Numerous studies have highlighted deficiencies in financial literacy among U.S. consumers.  FINRA Foundation’s National Financial Capability Study found that only 37% of people were considered to have high financial literacy in 2015, down from 42% in 2009 and 39% in 2012.  Studies also show that consumer exposure to and engagement with financial education programs leads to smarter financial decision making.  Therefore, the onus is on a range of entities (government, educational institutions, nonprofit organizations, industry associations, and of course financial firms) to develop programs to improve financial literacy.

Many financial firms are looking to (re)position themselves as trusted providers of not just products and services, but also of information and advice that can help people better manage their finances.  To that end, financial education programs can act as a means to help banks cement relationships with their clients.

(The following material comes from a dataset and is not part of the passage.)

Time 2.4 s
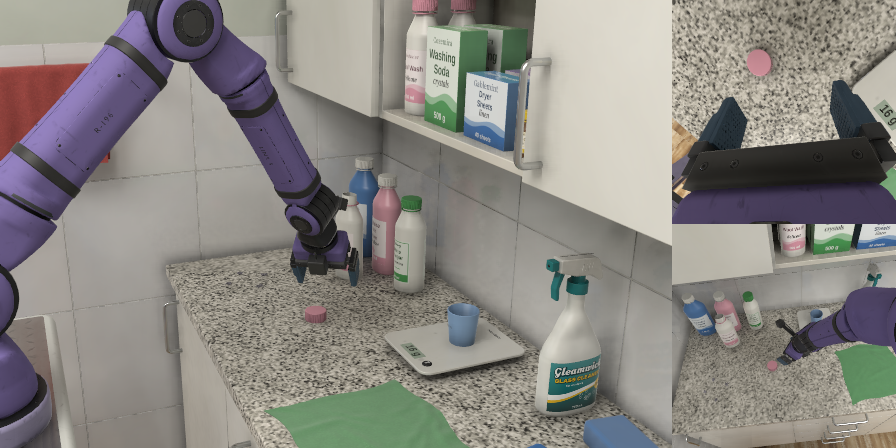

The following are some key considerations for financial firms in establishing a new financial education program—or in enhancing an existing one:

  • Conduct research to gain insights into consumers’ financial literacy levels, attitudes to financial services, preferred channels for consuming financial information, and favored sources of financial information and advice.
  • Create a dedicated and branded financial literacy program that brings together the diverse range of financial education initiatives under one umbrella.  These programs can take the form of an online portal, such as the TD Bank Learning Center, John Hancock Retirement Plan Services’ My Learning Center and MassMutual’s FutureSmart program.
  • Conduct financial education surveys.  Surveys are an effective way to raise consumer awareness and interest, highlight commitment to raising financial literacy, and gain insights that inform financial education program development and execution.  U.S. Bank recently published two financial education surveys: the Parent Financial Education Survey (July 2016, focused on the parents of college students aged 18-14) and the Student and Personal Financial Survey (September 2016).  Last month, Bank of America published the Bank of America/USA Today Better Money Habits report, which was versioned for 7 of its markets.
  • Ensure that financial education content reflects the different ways that consumers process information.  Keep content short, with easy-to-follow tips and soundbytes.  Incorporate images, infographics or video to enhance its visual appeal.
  • Distribute content through a range of channels.  These channels can include online portals (as described above), events, in-person and online courses, and social media platforms. (PNC announced in August that it would be using Pinterest to promote its financial and early childhood education initiative.)  In addition, a number of banks (e.g., First Tennessee, First National Bank and SunTrust) have partnered with Operation Hope to open HOPE Inside offices in its branches.  SunTrust recently announced an ambitious plan to expand the Operation HOPE Inside program from 7 branches today to 200 by 2020.  The number of individuals receiving financial counseling through these offices is expected to rise from 6,000 to 150,000.
  • Partner with schools and nonprofit organizations that promote financial literacy in communities.  This partnership can take the form of joint programs, funding or employee volunteer hours. Fifth Third recently introduced an initiative to deliver its Empower U financial literacy course through 60 local nonprofit organizations throughout its footprint.  And Allianz Life recently awarded $275,000 in financial literacy grants to 14 nonprofit organizations in the Twin Cities.

Well-constructed, well-delivered financial education programs improve financial literacy.  This in turn leads to smarter financial decision making, benefitting both consumers and their financial providers.